12345679 * 9 = 111111111

12345679 * 18 = 222222222

12345679 * 27 = 333333333

12345679 * 36 = 444444444

12345679 * 45 = 555555555

12345679 * 54 = 666666666

12345679 * 63 = 777777777

12345679 * 72 = 888888888

12345679 * 81 = 999999999

12345679 * 999999999 = 12345678987654321

[+] grusk|14 years ago|reply
The way I was introduced to this was as a math trick: Pick a number 1-9, multiply by 9, then 12345679, and you get a string of whatever number you picked.

Also, pick any three-digit number, multiply by 7, 11, and 13 (or 1001), and you get your three-digit number repeated twice.

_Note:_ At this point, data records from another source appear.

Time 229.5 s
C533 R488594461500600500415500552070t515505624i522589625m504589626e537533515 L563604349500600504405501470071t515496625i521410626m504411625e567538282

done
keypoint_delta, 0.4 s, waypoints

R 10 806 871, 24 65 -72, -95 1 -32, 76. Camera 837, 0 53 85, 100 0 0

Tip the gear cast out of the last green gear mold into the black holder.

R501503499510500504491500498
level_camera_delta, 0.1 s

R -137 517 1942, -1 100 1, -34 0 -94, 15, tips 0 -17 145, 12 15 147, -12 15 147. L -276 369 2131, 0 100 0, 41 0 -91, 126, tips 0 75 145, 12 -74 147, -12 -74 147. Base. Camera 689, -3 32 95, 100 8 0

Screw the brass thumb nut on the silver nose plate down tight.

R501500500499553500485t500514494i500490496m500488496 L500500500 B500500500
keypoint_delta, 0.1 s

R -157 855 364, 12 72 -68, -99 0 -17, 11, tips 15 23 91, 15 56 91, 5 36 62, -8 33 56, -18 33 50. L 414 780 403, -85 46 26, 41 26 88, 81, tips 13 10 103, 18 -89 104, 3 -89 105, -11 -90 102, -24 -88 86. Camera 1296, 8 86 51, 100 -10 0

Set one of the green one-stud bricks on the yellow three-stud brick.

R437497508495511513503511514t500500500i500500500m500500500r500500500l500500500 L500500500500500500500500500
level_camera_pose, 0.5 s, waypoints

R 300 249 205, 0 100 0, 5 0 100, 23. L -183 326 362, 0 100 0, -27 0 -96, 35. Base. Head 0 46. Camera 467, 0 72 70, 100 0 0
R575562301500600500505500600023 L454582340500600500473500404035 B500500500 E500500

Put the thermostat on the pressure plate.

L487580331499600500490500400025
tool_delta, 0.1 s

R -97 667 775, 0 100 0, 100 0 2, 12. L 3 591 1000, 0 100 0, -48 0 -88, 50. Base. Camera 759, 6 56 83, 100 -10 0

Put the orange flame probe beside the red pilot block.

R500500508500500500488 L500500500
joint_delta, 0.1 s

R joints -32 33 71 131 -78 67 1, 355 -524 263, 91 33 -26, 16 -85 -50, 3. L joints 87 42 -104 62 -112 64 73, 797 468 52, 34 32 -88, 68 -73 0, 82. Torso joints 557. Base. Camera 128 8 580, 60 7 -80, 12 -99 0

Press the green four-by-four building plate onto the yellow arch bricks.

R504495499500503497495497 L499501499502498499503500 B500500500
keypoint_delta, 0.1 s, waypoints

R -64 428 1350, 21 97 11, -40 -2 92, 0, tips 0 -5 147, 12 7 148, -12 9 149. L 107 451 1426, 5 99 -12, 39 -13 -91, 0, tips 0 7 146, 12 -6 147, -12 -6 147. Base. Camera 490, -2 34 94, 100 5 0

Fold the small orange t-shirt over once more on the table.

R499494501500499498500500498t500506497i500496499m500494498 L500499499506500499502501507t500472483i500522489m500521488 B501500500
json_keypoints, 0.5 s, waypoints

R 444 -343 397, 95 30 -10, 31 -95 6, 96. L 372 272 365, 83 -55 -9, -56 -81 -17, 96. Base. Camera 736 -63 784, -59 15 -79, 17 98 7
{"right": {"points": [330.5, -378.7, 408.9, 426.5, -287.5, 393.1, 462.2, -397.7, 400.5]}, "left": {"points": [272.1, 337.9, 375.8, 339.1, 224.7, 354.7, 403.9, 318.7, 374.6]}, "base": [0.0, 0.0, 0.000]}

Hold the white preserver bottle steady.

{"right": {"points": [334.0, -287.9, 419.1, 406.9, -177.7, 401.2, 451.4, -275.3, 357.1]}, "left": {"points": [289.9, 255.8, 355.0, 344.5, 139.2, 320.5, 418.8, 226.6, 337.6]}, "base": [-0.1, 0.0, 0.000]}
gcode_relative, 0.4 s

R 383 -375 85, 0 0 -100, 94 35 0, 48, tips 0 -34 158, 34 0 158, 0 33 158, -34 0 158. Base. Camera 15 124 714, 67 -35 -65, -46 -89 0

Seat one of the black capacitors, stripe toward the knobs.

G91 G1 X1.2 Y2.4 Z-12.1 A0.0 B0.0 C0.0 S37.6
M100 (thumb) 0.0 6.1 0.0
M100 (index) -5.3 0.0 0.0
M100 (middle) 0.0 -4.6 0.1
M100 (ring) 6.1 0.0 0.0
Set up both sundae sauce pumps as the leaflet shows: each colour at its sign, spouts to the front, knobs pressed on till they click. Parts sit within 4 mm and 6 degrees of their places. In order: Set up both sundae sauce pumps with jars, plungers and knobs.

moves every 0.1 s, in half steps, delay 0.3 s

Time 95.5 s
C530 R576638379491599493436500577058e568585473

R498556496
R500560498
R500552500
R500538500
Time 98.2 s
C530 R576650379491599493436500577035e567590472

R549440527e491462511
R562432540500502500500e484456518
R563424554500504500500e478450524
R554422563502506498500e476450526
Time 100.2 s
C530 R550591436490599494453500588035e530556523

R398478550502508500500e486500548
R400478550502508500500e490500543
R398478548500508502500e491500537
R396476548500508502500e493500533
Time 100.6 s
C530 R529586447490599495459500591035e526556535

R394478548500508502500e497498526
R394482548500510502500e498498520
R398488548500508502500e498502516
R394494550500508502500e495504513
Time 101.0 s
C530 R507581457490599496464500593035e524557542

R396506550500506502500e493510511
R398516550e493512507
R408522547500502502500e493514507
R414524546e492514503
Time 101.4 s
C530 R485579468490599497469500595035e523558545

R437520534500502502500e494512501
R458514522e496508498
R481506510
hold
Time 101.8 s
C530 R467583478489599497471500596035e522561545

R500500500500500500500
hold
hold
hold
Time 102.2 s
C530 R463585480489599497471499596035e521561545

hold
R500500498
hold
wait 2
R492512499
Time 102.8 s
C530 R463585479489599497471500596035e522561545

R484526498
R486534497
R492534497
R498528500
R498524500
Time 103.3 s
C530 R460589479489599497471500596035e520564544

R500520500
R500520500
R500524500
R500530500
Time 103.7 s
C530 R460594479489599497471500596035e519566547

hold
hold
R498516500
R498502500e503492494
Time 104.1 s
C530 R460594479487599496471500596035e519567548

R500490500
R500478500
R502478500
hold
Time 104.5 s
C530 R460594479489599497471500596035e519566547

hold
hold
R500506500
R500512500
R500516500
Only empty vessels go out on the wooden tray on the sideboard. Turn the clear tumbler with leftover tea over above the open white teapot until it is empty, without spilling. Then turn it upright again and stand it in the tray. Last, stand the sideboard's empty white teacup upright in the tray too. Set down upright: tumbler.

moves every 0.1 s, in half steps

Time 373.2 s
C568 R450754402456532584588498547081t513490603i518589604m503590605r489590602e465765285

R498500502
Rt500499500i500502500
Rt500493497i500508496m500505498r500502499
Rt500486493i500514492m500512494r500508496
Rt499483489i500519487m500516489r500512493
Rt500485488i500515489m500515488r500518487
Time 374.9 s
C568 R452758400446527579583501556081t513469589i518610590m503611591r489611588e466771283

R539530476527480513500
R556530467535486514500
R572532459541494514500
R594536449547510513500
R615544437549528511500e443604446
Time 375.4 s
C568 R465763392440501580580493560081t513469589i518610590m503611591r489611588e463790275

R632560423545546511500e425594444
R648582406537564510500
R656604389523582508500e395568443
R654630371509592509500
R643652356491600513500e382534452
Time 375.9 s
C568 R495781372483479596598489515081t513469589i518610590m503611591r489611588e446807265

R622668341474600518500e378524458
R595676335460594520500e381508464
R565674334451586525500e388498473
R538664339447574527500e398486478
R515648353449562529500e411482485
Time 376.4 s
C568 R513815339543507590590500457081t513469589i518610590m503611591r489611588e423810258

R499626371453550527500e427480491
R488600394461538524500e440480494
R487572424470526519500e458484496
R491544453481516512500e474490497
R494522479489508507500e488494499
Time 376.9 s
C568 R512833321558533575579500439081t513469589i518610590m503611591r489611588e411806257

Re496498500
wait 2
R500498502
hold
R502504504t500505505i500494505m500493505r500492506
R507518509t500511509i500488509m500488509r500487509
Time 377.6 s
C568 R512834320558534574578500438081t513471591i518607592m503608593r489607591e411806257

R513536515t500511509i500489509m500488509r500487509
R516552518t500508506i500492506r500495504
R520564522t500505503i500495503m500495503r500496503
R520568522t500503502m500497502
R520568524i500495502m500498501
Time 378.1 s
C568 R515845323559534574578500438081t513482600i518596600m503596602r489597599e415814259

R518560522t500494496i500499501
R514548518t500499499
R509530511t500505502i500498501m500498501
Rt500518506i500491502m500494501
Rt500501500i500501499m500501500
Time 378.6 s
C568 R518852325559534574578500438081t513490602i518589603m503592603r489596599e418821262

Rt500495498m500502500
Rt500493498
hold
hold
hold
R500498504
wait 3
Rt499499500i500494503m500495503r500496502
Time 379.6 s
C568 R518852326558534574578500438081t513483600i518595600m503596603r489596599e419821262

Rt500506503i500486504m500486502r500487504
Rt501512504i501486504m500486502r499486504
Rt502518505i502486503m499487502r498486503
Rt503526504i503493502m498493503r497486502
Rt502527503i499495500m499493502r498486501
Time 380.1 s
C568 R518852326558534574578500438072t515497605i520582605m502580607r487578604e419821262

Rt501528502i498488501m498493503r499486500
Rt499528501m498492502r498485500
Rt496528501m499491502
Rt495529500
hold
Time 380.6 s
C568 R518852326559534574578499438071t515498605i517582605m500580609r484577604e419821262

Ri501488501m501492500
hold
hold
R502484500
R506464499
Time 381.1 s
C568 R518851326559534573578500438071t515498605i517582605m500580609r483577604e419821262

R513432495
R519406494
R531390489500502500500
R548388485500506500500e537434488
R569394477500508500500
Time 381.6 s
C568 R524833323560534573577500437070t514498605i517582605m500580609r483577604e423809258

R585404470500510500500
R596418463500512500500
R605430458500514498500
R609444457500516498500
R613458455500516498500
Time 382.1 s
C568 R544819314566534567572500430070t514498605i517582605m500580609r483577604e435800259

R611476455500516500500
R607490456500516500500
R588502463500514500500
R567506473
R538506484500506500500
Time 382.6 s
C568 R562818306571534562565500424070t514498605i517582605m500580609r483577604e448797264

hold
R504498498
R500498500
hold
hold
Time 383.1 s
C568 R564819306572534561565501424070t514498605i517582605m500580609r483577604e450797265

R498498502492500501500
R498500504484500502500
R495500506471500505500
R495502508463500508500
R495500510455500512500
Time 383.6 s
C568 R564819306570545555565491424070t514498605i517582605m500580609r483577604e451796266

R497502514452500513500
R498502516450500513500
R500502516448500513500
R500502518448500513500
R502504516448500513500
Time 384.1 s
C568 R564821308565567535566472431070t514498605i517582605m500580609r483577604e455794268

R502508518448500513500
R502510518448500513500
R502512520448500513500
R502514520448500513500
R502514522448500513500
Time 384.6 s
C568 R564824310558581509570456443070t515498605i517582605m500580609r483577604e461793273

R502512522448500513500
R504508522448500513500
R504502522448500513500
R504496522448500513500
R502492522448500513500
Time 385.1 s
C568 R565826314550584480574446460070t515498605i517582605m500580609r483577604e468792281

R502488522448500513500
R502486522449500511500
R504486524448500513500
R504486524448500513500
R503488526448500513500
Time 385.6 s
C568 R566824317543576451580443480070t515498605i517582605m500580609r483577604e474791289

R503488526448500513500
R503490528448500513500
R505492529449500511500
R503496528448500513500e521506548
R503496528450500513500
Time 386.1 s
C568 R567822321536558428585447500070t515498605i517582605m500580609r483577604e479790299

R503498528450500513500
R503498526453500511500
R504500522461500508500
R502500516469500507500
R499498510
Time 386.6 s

[+] buddydvd|14 years ago|reply
And this too: 111111111111111111111111111 / 9 = 12345679012345679012345679
[+] reedcat|14 years ago|reply
My productivity for today went downhill! :)

Love the trick with how this can be done via differentiating the equation:

1 + r + r^2 + ... = 1/(1-r)

[+] liljimmytables|14 years ago|reply
Slightly off-topic, but it bugs me that the article feels obliged to contain a picture of the number. Firstly, why the hell would you want to display plain text as a picture? Secondly, if I click through to the source, I get a slightly better picture. Did IHC take a photo of the original website with their phone camera and upload it? Mind is boggling. Encouraged by the better quality picture on geekosystem I decided to click through to THEIR source. And there's a plaintext version. Kudos to <a href="http://www.futilitycloset.com/2012/01/08/math-notes-76/<...; for having a modicum of common sense.
[+] jbdevon|14 years ago|reply
Also, 1/4999 yields the sequence of square numbers.
[+] tspiteri|14 years ago|reply
It's really powers of 2, not square numbers. That is, 2^x, not x^2.